Yang dikagumi Carlos bukanlah petualang peringkat SS. Setidaknya itu aku tahu.

Karena sosok yang berdiri di hadapan Carlos waktu itu bukanlah aku.

“Benar... Aku ingin menjadi seperti kakak tertua kami. Seorang pahlawan sejati, seperti dirinya...”

Jika pahlawan itu hanya sosok dalam dongeng, mungkin dia bisa melupakannya. Tapi jika pahlawan itu ada di depan mata, maka kekaguman itu sulit dihentikan.

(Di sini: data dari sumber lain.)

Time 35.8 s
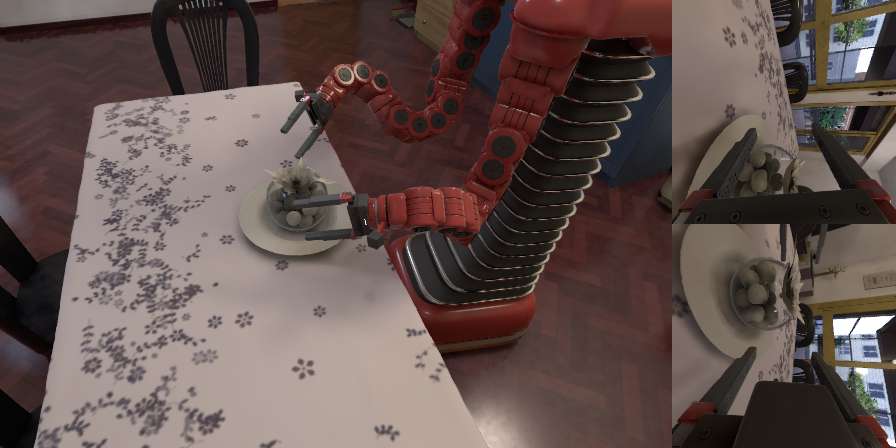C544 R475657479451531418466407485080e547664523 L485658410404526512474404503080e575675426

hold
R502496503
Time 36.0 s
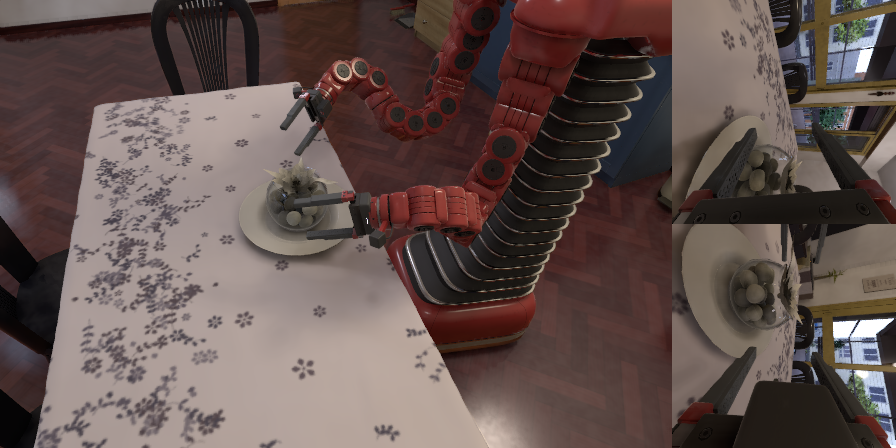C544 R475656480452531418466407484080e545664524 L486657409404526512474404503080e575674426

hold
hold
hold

Terlebih lagi jika saudara-saudaranya mengikuti sosok itu, sementara dirinya tertinggal seorang diri.

“Tapi kamu gagal. Kamu bersekongkol dengan vampir dan menjerumuskan wilayah timur dalam kekacauan. Walaupun menggunakan cara pengecut seperti itu, kamu tetap tidak bisa menjadi pahlawan. Pengorbanannya pun besar. Tapi entah kenapa, sekarang kamu merasa damai?”

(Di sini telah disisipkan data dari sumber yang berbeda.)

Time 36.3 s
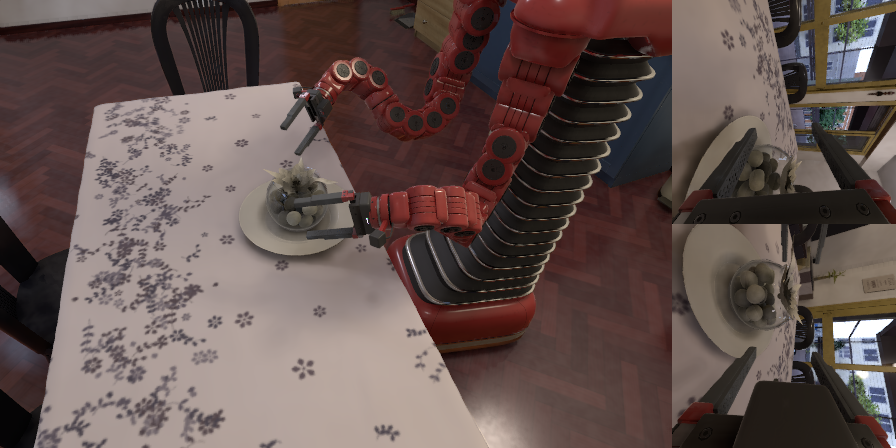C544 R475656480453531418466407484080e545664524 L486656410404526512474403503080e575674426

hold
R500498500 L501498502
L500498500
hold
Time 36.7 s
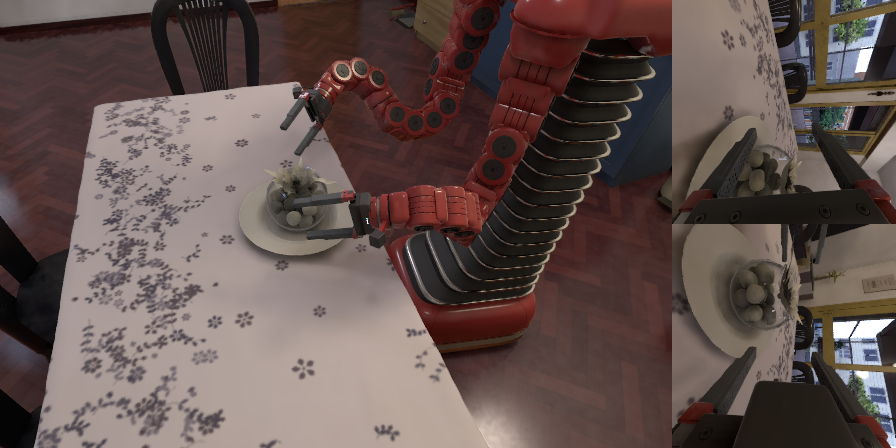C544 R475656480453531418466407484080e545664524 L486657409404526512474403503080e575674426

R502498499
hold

“Kekaisaran kehilangan seorang pahlawan besar. Kakak tertua kami tidak akan kembali. Tapi seorang pahlawan baru telah lahir. Di tengah kekacauan yang kutimbulkan, Leo menunjukkan nilainya yang sebenarnya. Dia tampil seperti mendiang Putra Mahkota yang dulu kukagumi. Maka dari itu, aku puas. Aku telah menyaksikan langkah awal seorang pahlawan baru.”

“Itu hanya pelipur lara. Korban yang kamu timbulkan tidaklah kecil.”

“Aku sadar akan hal itu. Karena itulah, aku akan terus hidup di tempat ini. Aku akan menghabiskan sisa hidupku untuk membuktikan akhir yang pantas bagi orang bodoh. Tak peduli seberapa besar aku dicela, aku akan tetap tinggal di sini. Itulah bentuk penebusanku.”

“...Begitu ya.”

Kupikir takkan ada hasil yang bisa dibawa pulang. Tapi jika aku bisa mengetahui tekad Carlos yang sebenarnya, maka kedatanganku kali ini tidaklah sia-sia.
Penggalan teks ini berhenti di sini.